Under the Choko Tree By Nevin Sweeney

Wild Herbs - Purslane

Wild Herbs –Purslane (Portulaca Oleracea)

Also called: Pigweed; Portulaca

This is another one of those little weedy plants that you can walk straight past. We have lots growing around here, particularly beside the path running down towards our shops, but the council insists on spraying all of those wonderful edible plants with some disgusting herbicide. The plant is a prolific seeder  and so it even shows up in our veggie patches and when it does we eat it. It never ceases to amaze me that plants here in Aus we call “weeds” half of Europe and the Middle East call “food”, this stuff was used as food over 2000 years ago in India

Purslane almost looks like a succulent of some type with small but thick and fleshy triangular green leaves and round reddish to greenish stems. The taste is fairly neutral with just a hint of bite like you get with some of the Japanese greens, but in general the taste is pleasant. It will mix well uncooked in a salad but I must admit my preference is in a stir fry. It can be a bit mucilaginous if over cooked in my opinion and that is not a texture I like, but then I don’t like okra either so it may be just me.  In any case you can just substitute it into your favourite recipe for greens and you won’t be disappointed.

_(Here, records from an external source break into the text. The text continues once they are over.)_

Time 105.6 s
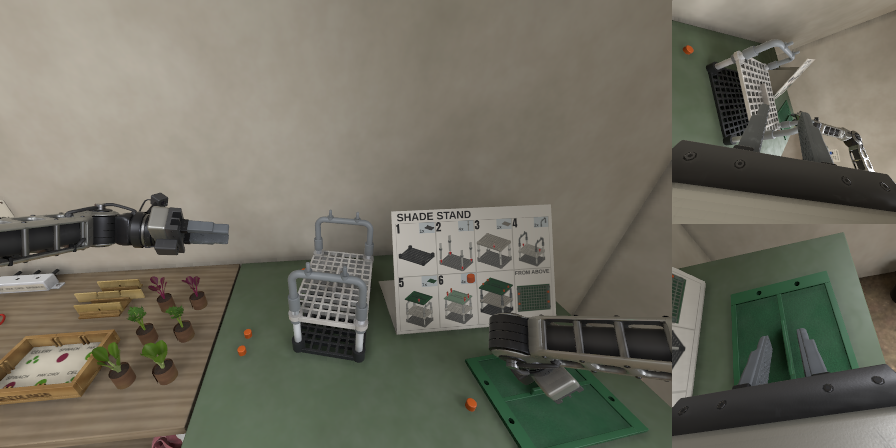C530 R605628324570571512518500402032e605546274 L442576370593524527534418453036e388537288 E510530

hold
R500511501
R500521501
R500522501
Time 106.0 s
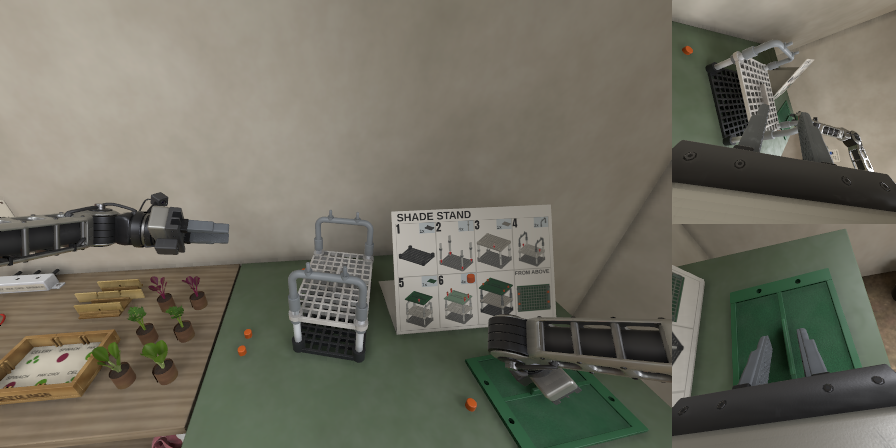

Along with spinach and a few other plants, Purslane does contain some oxalic acid so if you were to eat masses of it to exclusion of all else you may have some kidney stone problems but taken as part of a normal diet, there should be no worries at all.

While I have not tried it, I have read that the masses of seeds that Purslane produces can be ground into flour and made into seed cakes, which is in fact one use the Australian aboriginals had for the plant. I must give that one a go if I can get hold of some seed.